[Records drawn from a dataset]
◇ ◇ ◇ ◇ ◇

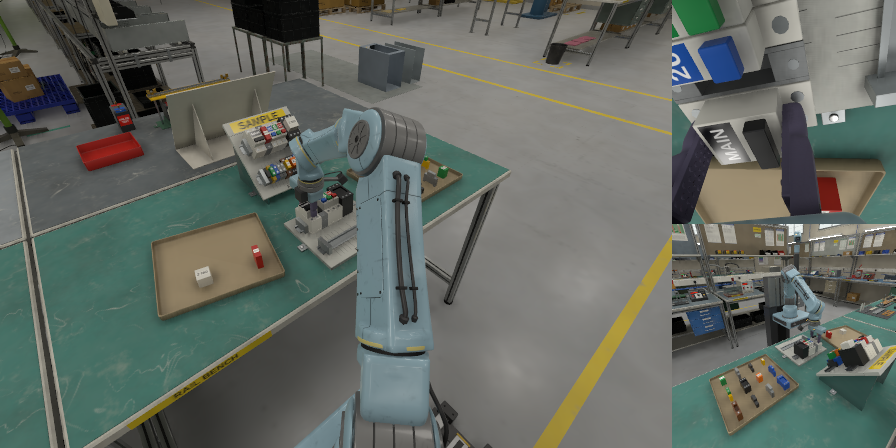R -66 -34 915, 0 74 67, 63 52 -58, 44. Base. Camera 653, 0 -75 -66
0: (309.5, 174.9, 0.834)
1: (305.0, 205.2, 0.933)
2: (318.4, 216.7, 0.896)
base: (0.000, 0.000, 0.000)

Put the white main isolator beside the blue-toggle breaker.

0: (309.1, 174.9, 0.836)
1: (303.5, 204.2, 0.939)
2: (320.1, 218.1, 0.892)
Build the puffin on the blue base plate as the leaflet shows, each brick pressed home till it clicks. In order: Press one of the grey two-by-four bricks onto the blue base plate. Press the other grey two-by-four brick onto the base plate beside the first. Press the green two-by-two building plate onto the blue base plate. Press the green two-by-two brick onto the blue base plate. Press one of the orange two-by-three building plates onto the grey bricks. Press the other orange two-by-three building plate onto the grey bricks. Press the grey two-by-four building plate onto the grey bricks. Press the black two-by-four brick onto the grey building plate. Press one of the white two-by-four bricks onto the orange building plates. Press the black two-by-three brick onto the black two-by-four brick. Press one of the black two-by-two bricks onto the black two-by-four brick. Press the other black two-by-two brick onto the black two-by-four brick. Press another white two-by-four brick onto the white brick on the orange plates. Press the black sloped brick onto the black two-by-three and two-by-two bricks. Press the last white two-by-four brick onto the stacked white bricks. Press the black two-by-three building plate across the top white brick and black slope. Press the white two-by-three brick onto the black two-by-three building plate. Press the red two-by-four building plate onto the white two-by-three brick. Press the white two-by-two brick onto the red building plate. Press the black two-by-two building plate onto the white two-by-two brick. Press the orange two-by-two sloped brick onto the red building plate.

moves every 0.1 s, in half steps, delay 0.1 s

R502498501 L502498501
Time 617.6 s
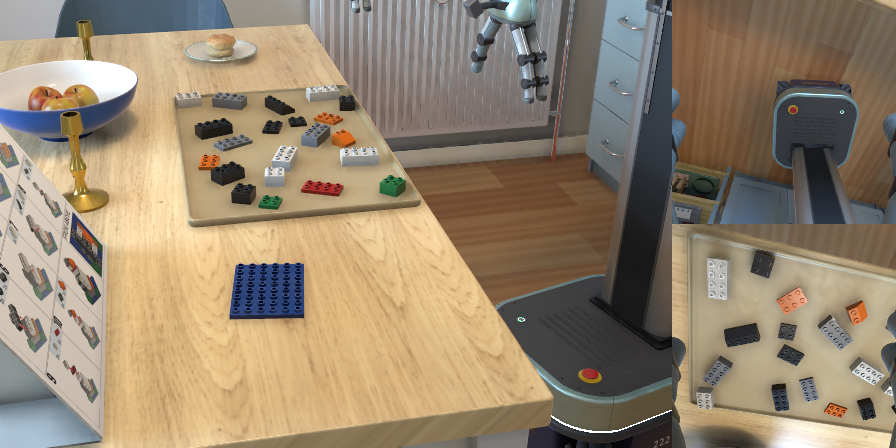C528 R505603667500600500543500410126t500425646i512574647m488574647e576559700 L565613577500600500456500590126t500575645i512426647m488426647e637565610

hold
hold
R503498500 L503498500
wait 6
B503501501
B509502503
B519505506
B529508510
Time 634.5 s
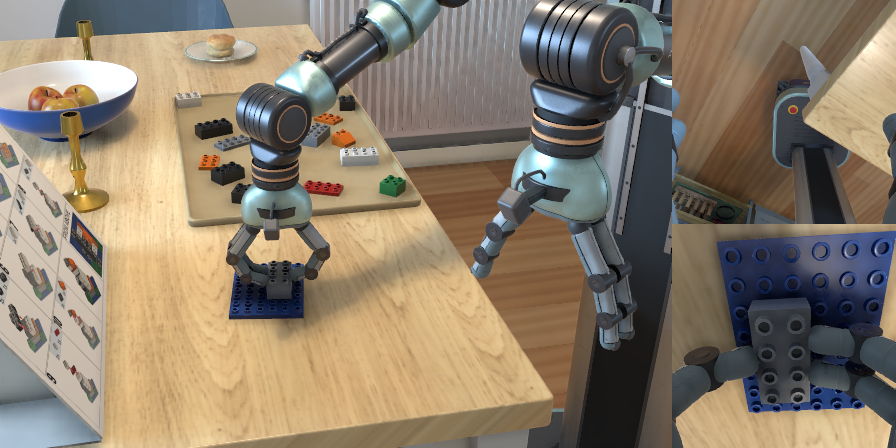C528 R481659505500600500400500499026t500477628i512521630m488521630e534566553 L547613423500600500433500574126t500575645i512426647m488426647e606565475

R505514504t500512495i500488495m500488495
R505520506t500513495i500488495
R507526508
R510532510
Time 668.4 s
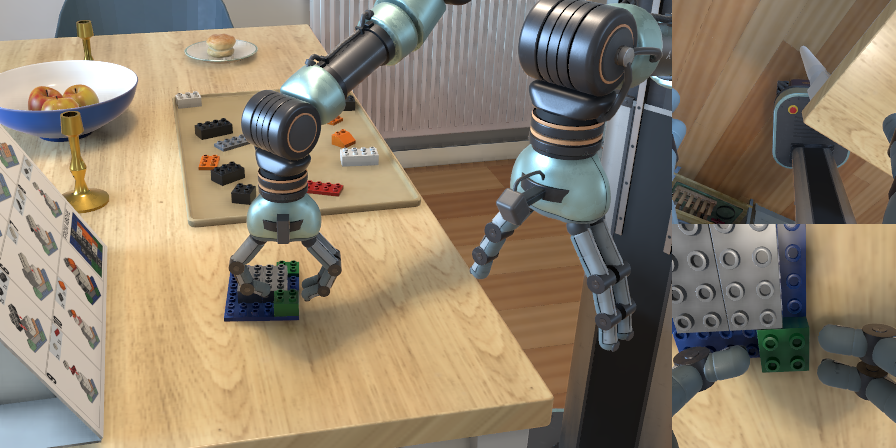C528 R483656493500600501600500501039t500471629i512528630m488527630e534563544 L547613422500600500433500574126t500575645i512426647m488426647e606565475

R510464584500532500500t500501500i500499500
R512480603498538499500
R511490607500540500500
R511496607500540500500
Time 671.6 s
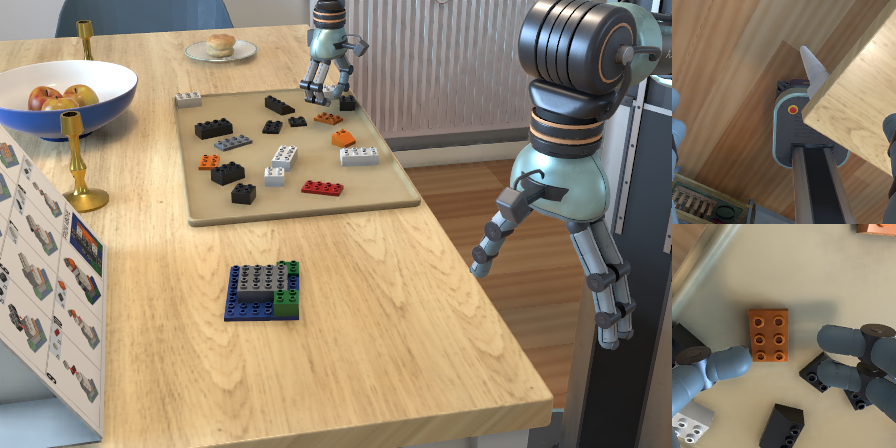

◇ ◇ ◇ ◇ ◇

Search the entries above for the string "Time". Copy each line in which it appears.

Time 617.6 s
Time 634.5 s
Time 668.4 s
Time 671.6 s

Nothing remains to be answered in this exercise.